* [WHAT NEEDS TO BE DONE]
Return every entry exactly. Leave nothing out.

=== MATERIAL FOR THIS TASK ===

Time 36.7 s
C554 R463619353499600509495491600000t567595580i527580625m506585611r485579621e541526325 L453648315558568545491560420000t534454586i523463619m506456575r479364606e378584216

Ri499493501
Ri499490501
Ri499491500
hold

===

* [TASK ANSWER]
Time 36.7 s
C554 R463619353499600509495491600000t567595580i527580625m506585611r485579621e541526325 L453648315558568545491560420000t534454586i523463619m506456575r479364606e378584216

Ri499493501
Ri499490501
Ri499491500
hold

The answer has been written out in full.